Stealing Hyperparameters in Machine Learning

TL;DR

This paper introduces hyperparameter stealing attacks that can accurately extract hyperparameters from various machine learning models, highlighting the need for new defenses to protect model confidentiality.

Contribution

It presents novel attack methods for stealing hyperparameters across multiple algorithms, both theoretically and empirically evaluated.

Findings

Attacks successfully steal hyperparameters from models like SVMs and neural networks.

Empirical evaluation on Amazon ML demonstrates high accuracy of attacks.

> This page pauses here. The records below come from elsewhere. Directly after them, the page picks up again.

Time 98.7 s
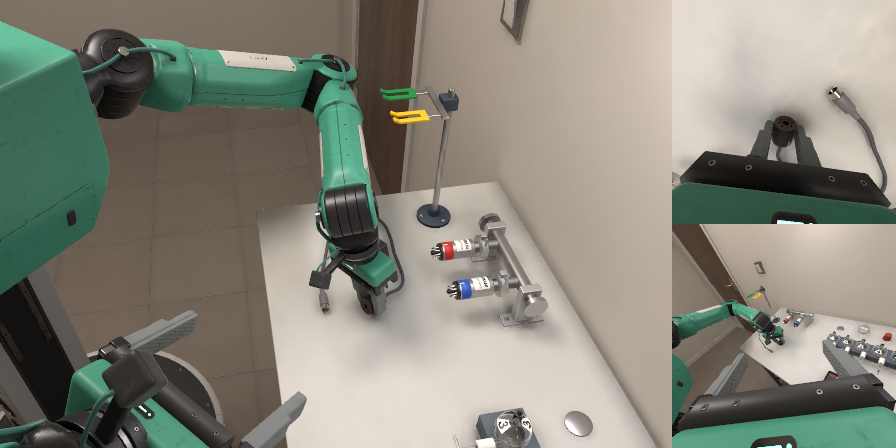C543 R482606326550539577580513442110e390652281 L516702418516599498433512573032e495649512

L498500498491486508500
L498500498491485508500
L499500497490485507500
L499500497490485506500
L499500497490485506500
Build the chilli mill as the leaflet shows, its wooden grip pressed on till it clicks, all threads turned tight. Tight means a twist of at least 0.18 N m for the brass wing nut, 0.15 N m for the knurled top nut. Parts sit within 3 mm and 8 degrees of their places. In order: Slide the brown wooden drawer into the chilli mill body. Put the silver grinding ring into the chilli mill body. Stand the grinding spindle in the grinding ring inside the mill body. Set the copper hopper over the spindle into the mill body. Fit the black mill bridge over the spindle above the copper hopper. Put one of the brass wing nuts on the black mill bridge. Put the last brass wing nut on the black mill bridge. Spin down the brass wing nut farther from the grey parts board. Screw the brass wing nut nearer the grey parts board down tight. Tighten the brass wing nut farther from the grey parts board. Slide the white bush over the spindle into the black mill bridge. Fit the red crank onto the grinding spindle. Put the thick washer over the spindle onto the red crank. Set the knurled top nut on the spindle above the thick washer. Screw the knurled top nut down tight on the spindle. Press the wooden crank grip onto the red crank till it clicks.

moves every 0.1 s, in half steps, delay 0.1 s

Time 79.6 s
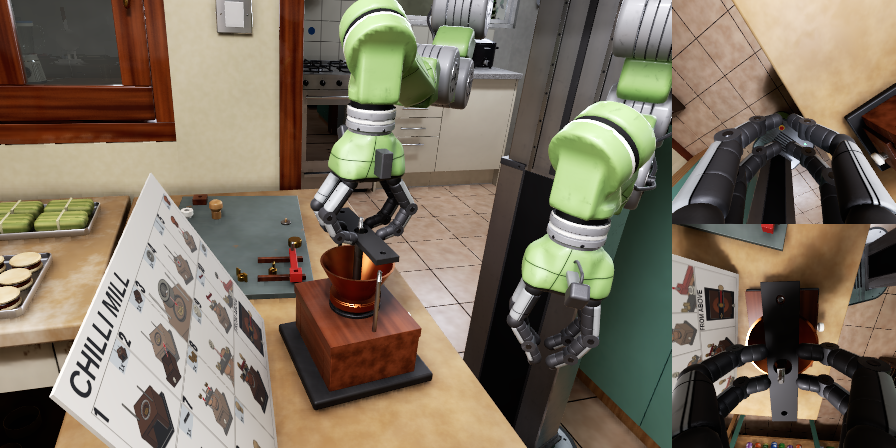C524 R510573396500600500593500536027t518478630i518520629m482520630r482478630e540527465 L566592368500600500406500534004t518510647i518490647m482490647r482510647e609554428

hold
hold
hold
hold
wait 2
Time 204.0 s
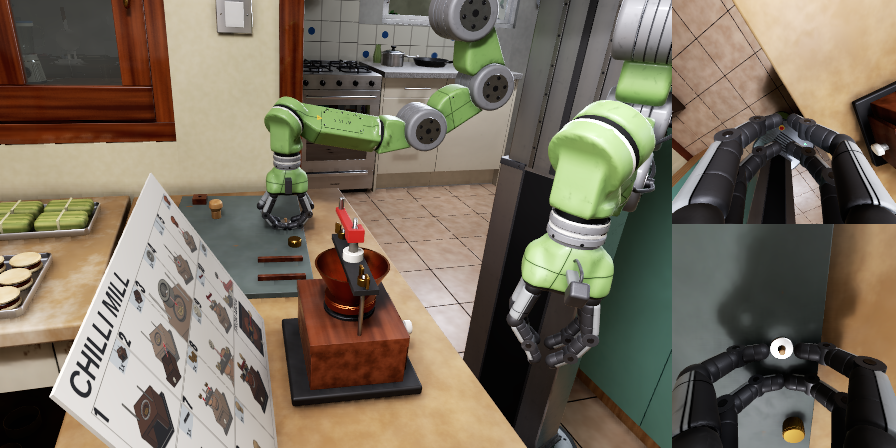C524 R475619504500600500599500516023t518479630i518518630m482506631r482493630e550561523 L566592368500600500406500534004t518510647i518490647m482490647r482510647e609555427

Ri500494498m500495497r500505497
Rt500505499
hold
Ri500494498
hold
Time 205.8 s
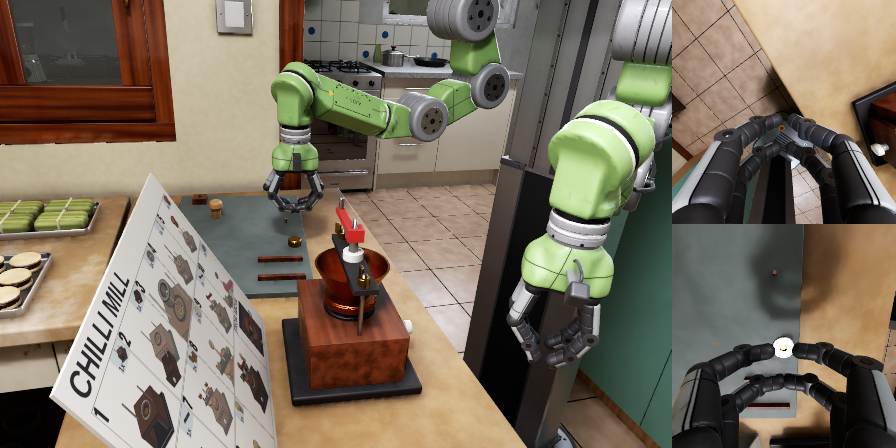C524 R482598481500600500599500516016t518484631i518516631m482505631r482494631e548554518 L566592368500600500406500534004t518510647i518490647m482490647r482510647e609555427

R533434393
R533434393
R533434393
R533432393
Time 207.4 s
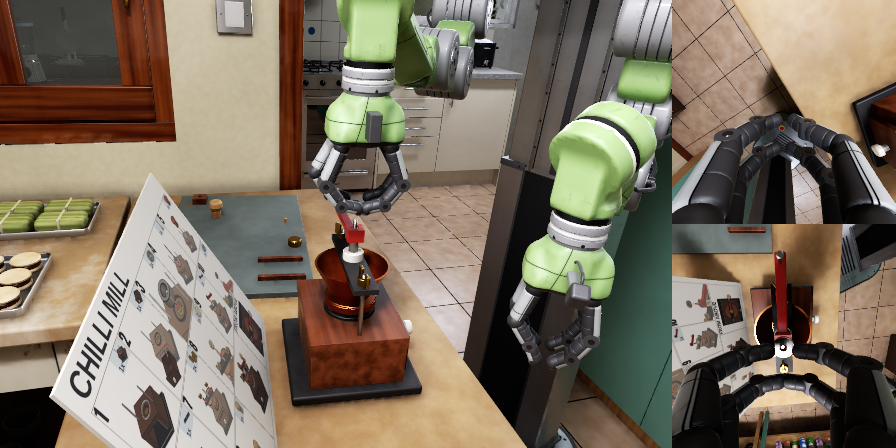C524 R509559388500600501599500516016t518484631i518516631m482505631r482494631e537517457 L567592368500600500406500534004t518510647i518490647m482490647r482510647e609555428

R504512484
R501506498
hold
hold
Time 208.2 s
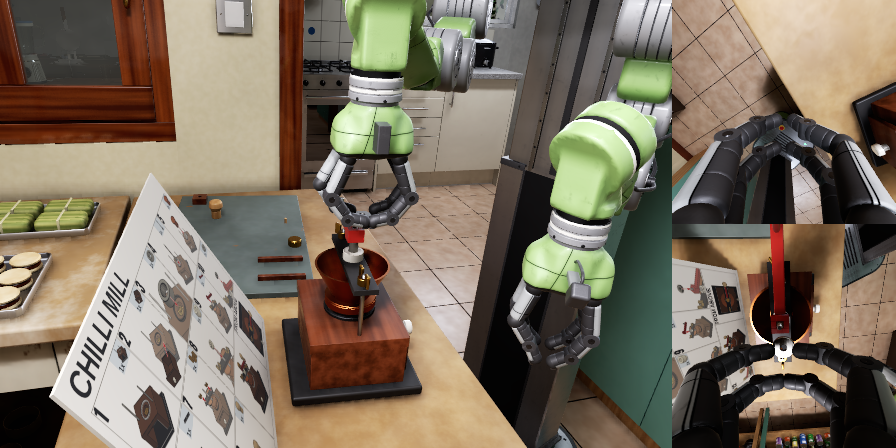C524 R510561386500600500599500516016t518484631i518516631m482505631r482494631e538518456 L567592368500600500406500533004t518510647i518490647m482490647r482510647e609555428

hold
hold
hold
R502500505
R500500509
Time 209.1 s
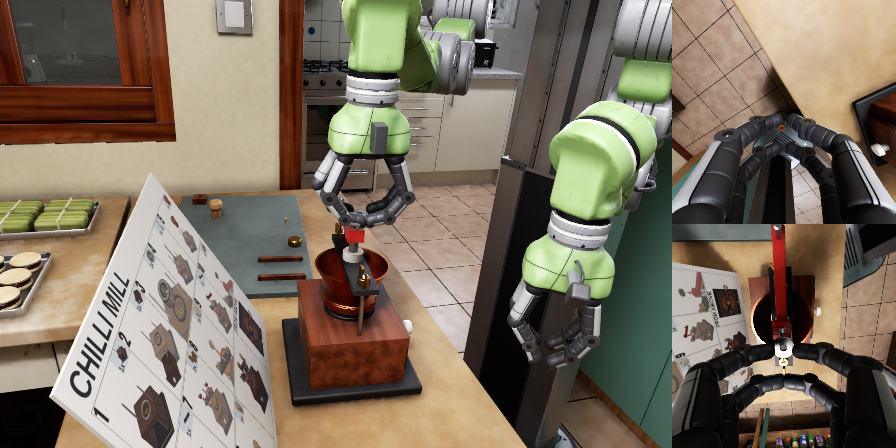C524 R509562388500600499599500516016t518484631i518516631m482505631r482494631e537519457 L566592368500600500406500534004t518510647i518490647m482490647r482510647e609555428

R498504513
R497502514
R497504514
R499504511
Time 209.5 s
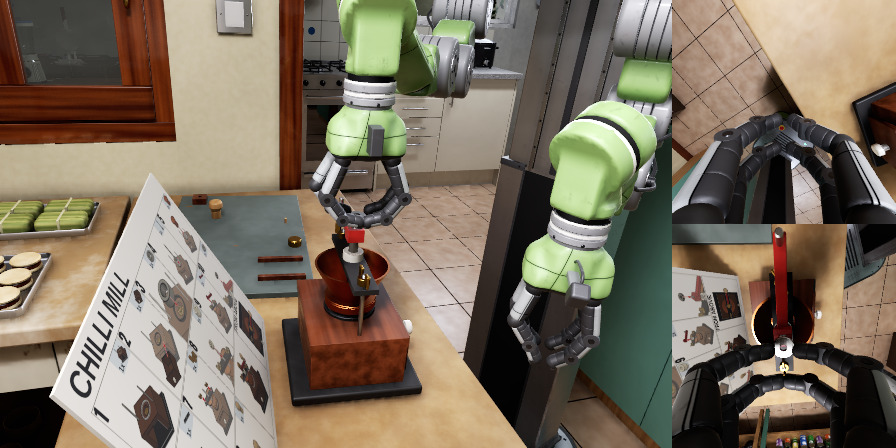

Countermeasures are studied, revealing vulnerabilities in current defenses.

Abstract

Hyperparameters are critical in machine learning, as different hyperparameters often result in models with significantly different performance. Hyperparameters may be deemed confidential because of their commercial value and the confidentiality of the proprietary algorithms that the learner uses to learn them. In this work, we propose attacks on stealing the hyperparameters that are learned by a learner. We call our attacks hyperparameter stealing attacks. Our attacks are applicable to a variety of popular machine learning algorithms such as ridge regression, logistic regression, support vector machine, and neural network. We evaluate the effectiveness of our attacks both theoretically and empirically. For instance, we evaluate our attacks on Amazon Machine Learning. Our results demonstrate that our attacks can accurately steal hyperparameters. We also study countermeasures. Our results highlight the need for new defenses against our hyperparameter stealing attacks for certain machine learning algorithms.